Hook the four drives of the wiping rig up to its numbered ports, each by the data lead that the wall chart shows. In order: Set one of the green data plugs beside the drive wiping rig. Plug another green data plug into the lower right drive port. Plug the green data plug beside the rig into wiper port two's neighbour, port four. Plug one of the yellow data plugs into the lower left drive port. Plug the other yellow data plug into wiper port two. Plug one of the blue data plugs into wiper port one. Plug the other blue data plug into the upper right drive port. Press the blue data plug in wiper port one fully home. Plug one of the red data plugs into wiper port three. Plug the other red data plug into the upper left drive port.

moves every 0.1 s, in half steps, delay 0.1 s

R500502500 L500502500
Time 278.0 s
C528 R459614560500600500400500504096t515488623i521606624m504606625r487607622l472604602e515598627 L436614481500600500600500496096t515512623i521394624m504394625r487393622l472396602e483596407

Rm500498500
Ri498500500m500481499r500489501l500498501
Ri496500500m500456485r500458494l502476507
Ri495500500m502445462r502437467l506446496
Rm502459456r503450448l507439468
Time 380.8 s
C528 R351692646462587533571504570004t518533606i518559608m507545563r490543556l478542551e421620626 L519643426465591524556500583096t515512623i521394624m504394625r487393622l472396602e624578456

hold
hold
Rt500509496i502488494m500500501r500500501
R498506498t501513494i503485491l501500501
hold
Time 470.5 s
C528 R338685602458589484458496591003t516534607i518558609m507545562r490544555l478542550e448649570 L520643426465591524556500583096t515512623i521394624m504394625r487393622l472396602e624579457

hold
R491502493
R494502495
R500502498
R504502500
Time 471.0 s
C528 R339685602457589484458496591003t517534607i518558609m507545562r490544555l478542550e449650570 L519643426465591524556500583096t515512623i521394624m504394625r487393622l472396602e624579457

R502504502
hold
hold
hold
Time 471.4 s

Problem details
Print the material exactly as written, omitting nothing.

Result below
Hook the four drives of the wiping rig up to its numbered ports, each by the data lead that the wall chart shows. In order: Set one of the green data plugs beside the drive wiping rig. Plug another green data plug into the lower right drive port. Plug the green data plug beside the rig into wiper port two's neighbour, port four. Plug one of the yellow data plugs into the lower left drive port. Plug the other yellow data plug into wiper port two. Plug one of the blue data plugs into wiper port one. Plug the other blue data plug into the upper right drive port. Press the blue data plug in wiper port one fully home. Plug one of the red data plugs into wiper port three. Plug the other red data plug into the upper left drive port.

moves every 0.1 s, in half steps, delay 0.1 s

R500502500 L500502500
Time 278.0 s
C528 R459614560500600500400500504096t515488623i521606624m504606625r487607622l472604602e515598627 L436614481500600500600500496096t515512623i521394624m504394625r487393622l472396602e483596407

Rm500498500
Ri498500500m500481499r500489501l500498501
Ri496500500m500456485r500458494l502476507
Ri495500500m502445462r502437467l506446496
Rm502459456r503450448l507439468
Time 380.8 s
C528 R351692646462587533571504570004t518533606i518559608m507545563r490543556l478542551e421620626 L519643426465591524556500583096t515512623i521394624m504394625r487393622l472396602e624578456

hold
hold
Rt500509496i502488494m500500501r500500501
R498506498t501513494i503485491l501500501
hold
Time 470.5 s
C528 R338685602458589484458496591003t516534607i518558609m507545562r490544555l478542550e448649570 L520643426465591524556500583096t515512623i521394624m504394625r487393622l472396602e624579457

hold
R491502493
R494502495
R500502498
R504502500
Time 471.0 s
C528 R339685602457589484458496591003t517534607i518558609m507545562r490544555l478542550e449650570 L519643426465591524556500583096t515512623i521394624m504394625r487393622l472396602e624579457

R502504502
hold
hold
hold
Time 471.4 s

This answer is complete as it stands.